Auf dem Weg zu Data und Co.

Seit den ersten mechanischen Rechenmaschinen denkt der Mensch darüber nach, Geräte zu bauen, die ihm die Denkarbeit abnehmen sollen. Mit der Erfindung der Mikroelektronik scheint dieses Ziel in greifbare Nähe zu rücken.

Nun stellt sich zuerst die Frage, wann denn ein Gerät intelligent ist. Ein Taschenrechner kann in kurzer Zeit Rechnungen ausführen, für die der Mensch viel länger brauchen würde. Ist das ein Zeichen von Intelligenz? Nein, denn es waren Menschen, die dem Taschenrechner den Algorithmus zum Lösen der Aufgabe eingaben. Mit Intelligenz wird im Allgemeinen die Fähigkeit bezeichnet, zu lernen, aus dem gelernten Schlüsse zu ziehen und diese auf neue, unbekannte Situationen anzuwenden, um so auf ein Versuch-und-Fehler-Verfahren verzichten zu können.

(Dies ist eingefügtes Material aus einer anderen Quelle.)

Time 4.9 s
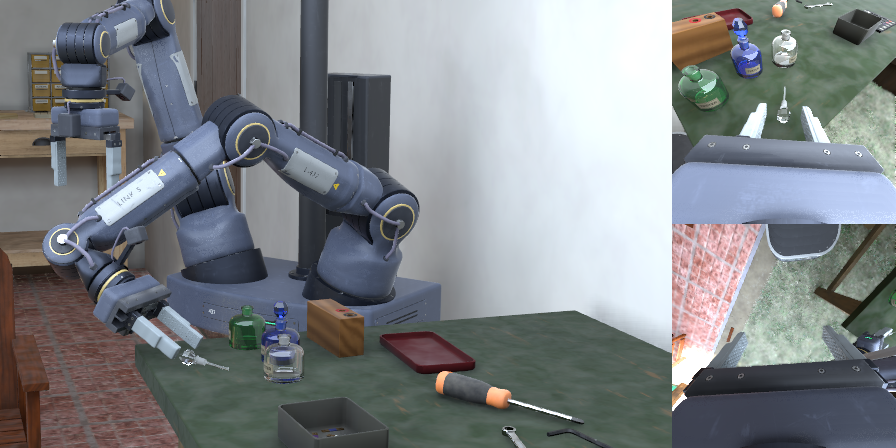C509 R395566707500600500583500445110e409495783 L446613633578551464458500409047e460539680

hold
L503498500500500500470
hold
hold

Wie sieht es dann bei einem Schachcomputer aus? Ihm wurde die Reaktion auf die Züge seines Gegners nicht explizit eingegeben. Die eigentliche Aufgabe, die der Schachcomputer erfüllen muss, ist die Bewertung von Spielsituationen. Kein Computer der Welt ist schnell genug, um ein Schachspiel von Anfang bis Ende vollständig durchzurechnen, also muss er irgendwann abbrechen und die Situation bewerten. Die Kriterien dafür können vom Programmierer vorgegeben sein oder durch einen Lernalgorithmus gefunden werden. Im letzteren Fall hat das Programm Intelligenz erreicht, allerdings nur auf einem speziellen Teilgebiet, welches durch die strengen Regeln des Spiels auch noch besonders gut für Computer geeignet ist.
Wie könnte man nun herausfinden, ob ein Computer dem Menschen ebenbürtige Intelligenz hat? Alan Turing hat dafür den nach ihm benannten Test vorgeschlagen. In diesem Test stellt ein Mensch dem Computer Fragen und wenn er nicht in der Lage ist, die vom Computer gegebenen Antworten von denen eines Menschen zu unterscheiden, dann besitzt dieser Computer menschliche Intelligenz. Es ist eigentlich nicht nötig zu erwähnen, dass noch kein Computer diesen Test bestanden hat. Außerdem ist dieser Test nicht besonders schön. Er lässt nur dem Menschen ähnliche Intelligenz gelten.

Grundsätzliche Methoden

Es gibt zwei grundsätzliche Ansätze, wie man künstliche Intelligenz (KI) verwirklichen möchte. Die neuronale KI versucht mit Hilfe großer lernfähiger neuronaler Netzwerke das menschliche Gehirn nachzubauen. Diese Methode stellt theoretisch die Möglichkeit zur Erschaffung einer universellen Intelligenz dar. So hat man versucht ein großes neuronales Netzwerk mit vielen einfachen Aussagen zu füttern und ließ den Computer dann Schlussfolgerungen ableiten. Diese Schlussfolgerungen waren oft richtig, aber auch manchmal so unsinnig, dass ein Mensch sie niemals gezogen hätte. So lässt die universelle Intelligenz noch auf sich warten, jedoch zeigt dieses Experiment, dass menschliche Intelligenz nicht allein eine Frage der Anzahl von Nervenzellen und der Menge der gelernten Informationen ist. Offensichtlich spielen genetische Faktoren ebenfalls eine Rolle.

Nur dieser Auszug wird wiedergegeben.